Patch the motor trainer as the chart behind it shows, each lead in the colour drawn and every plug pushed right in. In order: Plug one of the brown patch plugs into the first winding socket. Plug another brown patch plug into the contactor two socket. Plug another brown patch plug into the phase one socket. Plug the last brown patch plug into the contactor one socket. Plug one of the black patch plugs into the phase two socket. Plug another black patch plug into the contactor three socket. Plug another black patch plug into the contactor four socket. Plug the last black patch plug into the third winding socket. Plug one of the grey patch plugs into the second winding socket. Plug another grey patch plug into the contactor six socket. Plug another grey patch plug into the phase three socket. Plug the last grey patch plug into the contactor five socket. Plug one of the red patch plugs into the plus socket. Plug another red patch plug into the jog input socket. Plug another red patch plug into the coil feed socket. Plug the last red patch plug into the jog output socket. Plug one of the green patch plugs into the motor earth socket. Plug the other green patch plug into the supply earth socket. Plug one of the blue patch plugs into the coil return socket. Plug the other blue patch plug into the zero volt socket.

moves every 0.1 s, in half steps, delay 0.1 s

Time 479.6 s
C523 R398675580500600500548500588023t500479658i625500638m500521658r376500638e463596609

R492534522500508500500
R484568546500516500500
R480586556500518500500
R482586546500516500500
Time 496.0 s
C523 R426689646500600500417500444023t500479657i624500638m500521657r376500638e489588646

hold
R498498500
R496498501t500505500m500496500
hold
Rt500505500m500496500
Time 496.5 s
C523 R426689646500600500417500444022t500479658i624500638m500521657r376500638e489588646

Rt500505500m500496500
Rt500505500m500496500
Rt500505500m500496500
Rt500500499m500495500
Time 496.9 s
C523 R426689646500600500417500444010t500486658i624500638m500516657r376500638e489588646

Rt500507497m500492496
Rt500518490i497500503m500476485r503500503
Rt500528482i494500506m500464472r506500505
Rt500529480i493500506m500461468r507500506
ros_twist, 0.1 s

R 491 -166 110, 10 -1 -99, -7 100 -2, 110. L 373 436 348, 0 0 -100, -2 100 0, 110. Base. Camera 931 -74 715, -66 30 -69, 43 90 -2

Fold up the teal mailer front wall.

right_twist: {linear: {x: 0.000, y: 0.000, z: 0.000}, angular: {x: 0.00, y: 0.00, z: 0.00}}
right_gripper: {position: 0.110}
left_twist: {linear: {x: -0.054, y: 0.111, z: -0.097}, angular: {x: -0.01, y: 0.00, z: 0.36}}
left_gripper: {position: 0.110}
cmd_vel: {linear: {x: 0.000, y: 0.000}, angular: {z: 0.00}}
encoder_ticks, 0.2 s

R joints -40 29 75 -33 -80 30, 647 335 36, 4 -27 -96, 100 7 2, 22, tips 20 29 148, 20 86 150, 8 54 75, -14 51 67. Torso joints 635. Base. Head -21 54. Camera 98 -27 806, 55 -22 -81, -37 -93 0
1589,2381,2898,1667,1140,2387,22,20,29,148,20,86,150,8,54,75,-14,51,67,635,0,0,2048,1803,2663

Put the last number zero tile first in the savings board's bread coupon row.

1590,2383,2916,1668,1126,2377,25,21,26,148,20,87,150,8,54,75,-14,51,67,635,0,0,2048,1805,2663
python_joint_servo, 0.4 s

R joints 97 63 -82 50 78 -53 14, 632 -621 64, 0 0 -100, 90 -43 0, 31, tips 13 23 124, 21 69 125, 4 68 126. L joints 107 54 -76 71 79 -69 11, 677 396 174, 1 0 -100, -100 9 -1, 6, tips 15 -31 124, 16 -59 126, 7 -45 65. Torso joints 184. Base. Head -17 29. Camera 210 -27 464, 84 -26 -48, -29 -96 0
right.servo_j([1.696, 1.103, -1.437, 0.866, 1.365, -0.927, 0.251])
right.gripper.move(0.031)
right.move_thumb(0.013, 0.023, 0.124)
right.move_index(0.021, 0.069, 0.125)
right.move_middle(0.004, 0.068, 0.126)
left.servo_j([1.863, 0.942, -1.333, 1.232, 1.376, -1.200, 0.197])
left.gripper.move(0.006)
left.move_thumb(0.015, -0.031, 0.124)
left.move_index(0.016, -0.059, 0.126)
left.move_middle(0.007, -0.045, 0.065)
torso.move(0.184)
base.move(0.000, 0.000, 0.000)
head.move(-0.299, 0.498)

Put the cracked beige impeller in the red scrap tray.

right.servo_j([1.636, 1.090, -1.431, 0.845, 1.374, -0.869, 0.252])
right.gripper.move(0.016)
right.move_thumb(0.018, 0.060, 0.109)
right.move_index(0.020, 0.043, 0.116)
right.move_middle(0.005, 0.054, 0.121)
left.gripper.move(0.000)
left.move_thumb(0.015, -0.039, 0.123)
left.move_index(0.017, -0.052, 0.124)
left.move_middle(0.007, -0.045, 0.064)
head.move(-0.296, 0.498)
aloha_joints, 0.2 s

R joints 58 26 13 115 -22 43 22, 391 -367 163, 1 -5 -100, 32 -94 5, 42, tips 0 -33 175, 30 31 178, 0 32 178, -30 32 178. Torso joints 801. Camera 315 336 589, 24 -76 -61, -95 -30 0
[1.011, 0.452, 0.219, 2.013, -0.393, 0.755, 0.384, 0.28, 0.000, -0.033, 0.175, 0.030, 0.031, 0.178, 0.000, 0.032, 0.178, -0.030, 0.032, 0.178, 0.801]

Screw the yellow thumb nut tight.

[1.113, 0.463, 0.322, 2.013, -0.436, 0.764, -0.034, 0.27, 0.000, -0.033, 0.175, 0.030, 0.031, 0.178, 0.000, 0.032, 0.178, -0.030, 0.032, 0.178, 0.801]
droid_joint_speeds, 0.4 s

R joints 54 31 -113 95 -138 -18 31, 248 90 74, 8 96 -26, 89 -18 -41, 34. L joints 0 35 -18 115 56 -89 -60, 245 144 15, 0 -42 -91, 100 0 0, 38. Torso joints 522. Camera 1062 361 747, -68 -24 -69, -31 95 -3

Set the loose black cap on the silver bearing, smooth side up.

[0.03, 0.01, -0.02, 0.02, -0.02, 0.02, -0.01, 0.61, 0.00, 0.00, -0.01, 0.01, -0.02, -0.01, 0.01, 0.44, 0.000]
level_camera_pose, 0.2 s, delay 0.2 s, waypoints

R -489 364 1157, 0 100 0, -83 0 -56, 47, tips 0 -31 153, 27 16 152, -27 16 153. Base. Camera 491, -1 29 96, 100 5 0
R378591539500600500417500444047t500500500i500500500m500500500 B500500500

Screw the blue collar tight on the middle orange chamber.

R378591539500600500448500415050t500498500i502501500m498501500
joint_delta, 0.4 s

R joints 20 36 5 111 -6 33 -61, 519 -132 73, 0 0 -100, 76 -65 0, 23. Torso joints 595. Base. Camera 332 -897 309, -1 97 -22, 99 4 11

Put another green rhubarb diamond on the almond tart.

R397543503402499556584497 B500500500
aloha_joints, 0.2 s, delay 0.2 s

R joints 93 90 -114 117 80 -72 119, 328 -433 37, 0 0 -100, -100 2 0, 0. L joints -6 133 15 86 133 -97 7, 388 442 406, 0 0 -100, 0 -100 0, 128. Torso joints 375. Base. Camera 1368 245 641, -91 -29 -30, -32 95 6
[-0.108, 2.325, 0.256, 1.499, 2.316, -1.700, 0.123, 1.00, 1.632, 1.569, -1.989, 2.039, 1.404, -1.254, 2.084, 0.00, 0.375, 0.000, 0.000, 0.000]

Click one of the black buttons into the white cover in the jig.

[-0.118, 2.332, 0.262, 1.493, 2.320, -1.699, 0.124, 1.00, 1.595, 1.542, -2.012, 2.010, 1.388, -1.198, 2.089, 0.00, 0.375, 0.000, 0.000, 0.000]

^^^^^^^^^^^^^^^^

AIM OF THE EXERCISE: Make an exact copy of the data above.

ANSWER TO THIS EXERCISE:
Patch the motor trainer as the chart behind it shows, each lead in the colour drawn and every plug pushed right in. In order: Plug one of the brown patch plugs into the first winding socket. Plug another brown patch plug into the contactor two socket. Plug another brown patch plug into the phase one socket. Plug the last brown patch plug into the contactor one socket. Plug one of the black patch plugs into the phase two socket. Plug another black patch plug into the contactor three socket. Plug another black patch plug into the contactor four socket. Plug the last black patch plug into the third winding socket. Plug one of the grey patch plugs into the second winding socket. Plug another grey patch plug into the contactor six socket. Plug another grey patch plug into the phase three socket. Plug the last grey patch plug into the contactor five socket. Plug one of the red patch plugs into the plus socket. Plug another red patch plug into the jog input socket. Plug another red patch plug into the coil feed socket. Plug the last red patch plug into the jog output socket. Plug one of the green patch plugs into the motor earth socket. Plug the other green patch plug into the supply earth socket. Plug one of the blue patch plugs into the coil return socket. Plug the other blue patch plug into the zero volt socket.

moves every 0.1 s, in half steps, delay 0.1 s

Time 479.6 s
C523 R398675580500600500548500588023t500479658i625500638m500521658r376500638e463596609

R492534522500508500500
R484568546500516500500
R480586556500518500500
R482586546500516500500
Time 496.0 s
C523 R426689646500600500417500444023t500479657i624500638m500521657r376500638e489588646

hold
R498498500
R496498501t500505500m500496500
hold
Rt500505500m500496500
Time 496.5 s
C523 R426689646500600500417500444022t500479658i624500638m500521657r376500638e489588646

Rt500505500m500496500
Rt500505500m500496500
Rt500505500m500496500
Rt500500499m500495500
Time 496.9 s
C523 R426689646500600500417500444010t500486658i624500638m500516657r376500638e489588646

Rt500507497m500492496
Rt500518490i497500503m500476485r503500503
Rt500528482i494500506m500464472r506500505
Rt500529480i493500506m500461468r507500506
ros_twist, 0.1 s

R 491 -166 110, 10 -1 -99, -7 100 -2, 110. L 373 436 348, 0 0 -100, -2 100 0, 110. Base. Camera 931 -74 715, -66 30 -69, 43 90 -2

Fold up the teal mailer front wall.

right_twist: {linear: {x: 0.000, y: 0.000, z: 0.000}, angular: {x: 0.00, y: 0.00, z: 0.00}}
right_gripper: {position: 0.110}
left_twist: {linear: {x: -0.054, y: 0.111, z: -0.097}, angular: {x: -0.01, y: 0.00, z: 0.36}}
left_gripper: {position: 0.110}
cmd_vel: {linear: {x: 0.000, y: 0.000}, angular: {z: 0.00}}
encoder_ticks, 0.2 s

R joints -40 29 75 -33 -80 30, 647 335 36, 4 -27 -96, 100 7 2, 22, tips 20 29 148, 20 86 150, 8 54 75, -14 51 67. Torso joints 635. Base. Head -21 54. Camera 98 -27 806, 55 -22 -81, -37 -93 0
1589,2381,2898,1667,1140,2387,22,20,29,148,20,86,150,8,54,75,-14,51,67,635,0,0,2048,1803,2663

Put the last number zero tile first in the savings board's bread coupon row.

1590,2383,2916,1668,1126,2377,25,21,26,148,20,87,150,8,54,75,-14,51,67,635,0,0,2048,1805,2663
python_joint_servo, 0.4 s

R joints 97 63 -82 50 78 -53 14, 632 -621 64, 0 0 -100, 90 -43 0, 31, tips 13 23 124, 21 69 125, 4 68 126. L joints 107 54 -76 71 79 -69 11, 677 396 174, 1 0 -100, -100 9 -1, 6, tips 15 -31 124, 16 -59 126, 7 -45 65. Torso joints 184. Base. Head -17 29. Camera 210 -27 464, 84 -26 -48, -29 -96 0
right.servo_j([1.696, 1.103, -1.437, 0.866, 1.365, -0.927, 0.251])
right.gripper.move(0.031)
right.move_thumb(0.013, 0.023, 0.124)
right.move_index(0.021, 0.069, 0.125)
right.move_middle(0.004, 0.068, 0.126)
left.servo_j([1.863, 0.942, -1.333, 1.232, 1.376, -1.200, 0.197])
left.gripper.move(0.006)
left.move_thumb(0.015, -0.031, 0.124)
left.move_index(0.016, -0.059, 0.126)
left.move_middle(0.007, -0.045, 0.065)
torso.move(0.184)
base.move(0.000, 0.000, 0.000)
head.move(-0.299, 0.498)

Put the cracked beige impeller in the red scrap tray.

right.servo_j([1.636, 1.090, -1.431, 0.845, 1.374, -0.869, 0.252])
right.gripper.move(0.016)
right.move_thumb(0.018, 0.060, 0.109)
right.move_index(0.020, 0.043, 0.116)
right.move_middle(0.005, 0.054, 0.121)
left.gripper.move(0.000)
left.move_thumb(0.015, -0.039, 0.123)
left.move_index(0.017, -0.052, 0.124)
left.move_middle(0.007, -0.045, 0.064)
head.move(-0.296, 0.498)
aloha_joints, 0.2 s

R joints 58 26 13 115 -22 43 22, 391 -367 163, 1 -5 -100, 32 -94 5, 42, tips 0 -33 175, 30 31 178, 0 32 178, -30 32 178. Torso joints 801. Camera 315 336 589, 24 -76 -61, -95 -30 0
[1.011, 0.452, 0.219, 2.013, -0.393, 0.755, 0.384, 0.28, 0.000, -0.033, 0.175, 0.030, 0.031, 0.178, 0.000, 0.032, 0.178, -0.030, 0.032, 0.178, 0.801]

Screw the yellow thumb nut tight.

[1.113, 0.463, 0.322, 2.013, -0.436, 0.764, -0.034, 0.27, 0.000, -0.033, 0.175, 0.030, 0.031, 0.178, 0.000, 0.032, 0.178, -0.030, 0.032, 0.178, 0.801]
droid_joint_speeds, 0.4 s

R joints 54 31 -113 95 -138 -18 31, 248 90 74, 8 96 -26, 89 -18 -41, 34. L joints 0 35 -18 115 56 -89 -60, 245 144 15, 0 -42 -91, 100 0 0, 38. Torso joints 522. Camera 1062 361 747, -68 -24 -69, -31 95 -3

Set the loose black cap on the silver bearing, smooth side up.

[0.03, 0.01, -0.02, 0.02, -0.02, 0.02, -0.01, 0.61, 0.00, 0.00, -0.01, 0.01, -0.02, -0.01, 0.01, 0.44, 0.000]
level_camera_pose, 0.2 s, delay 0.2 s, waypoints

R -489 364 1157, 0 100 0, -83 0 -56, 47, tips 0 -31 153, 27 16 152, -27 16 153. Base. Camera 491, -1 29 96, 100 5 0
R378591539500600500417500444047t500500500i500500500m500500500 B500500500

Screw the blue collar tight on the middle orange chamber.

R378591539500600500448500415050t500498500i502501500m498501500
joint_delta, 0.4 s

R joints 20 36 5 111 -6 33 -61, 519 -132 73, 0 0 -100, 76 -65 0, 23. Torso joints 595. Base. Camera 332 -897 309, -1 97 -22, 99 4 11

Put another green rhubarb diamond on the almond tart.

R397543503402499556584497 B500500500
aloha_joints, 0.2 s, delay 0.2 s

R joints 93 90 -114 117 80 -72 119, 328 -433 37, 0 0 -100, -100 2 0, 0. L joints -6 133 15 86 133 -97 7, 388 442 406, 0 0 -100, 0 -100 0, 128. Torso joints 375. Base. Camera 1368 245 641, -91 -29 -30, -32 95 6
[-0.108, 2.325, 0.256, 1.499, 2.316, -1.700, 0.123, 1.00, 1.632, 1.569, -1.989, 2.039, 1.404, -1.254, 2.084, 0.00, 0.375, 0.000, 0.000, 0.000]

Click one of the black buttons into the white cover in the jig.

[-0.118, 2.332, 0.262, 1.493, 2.320, -1.699, 0.124, 1.00, 1.595, 1.542, -2.012, 2.010, 1.388, -1.198, 2.089, 0.00, 0.375, 0.000, 0.000, 0.000]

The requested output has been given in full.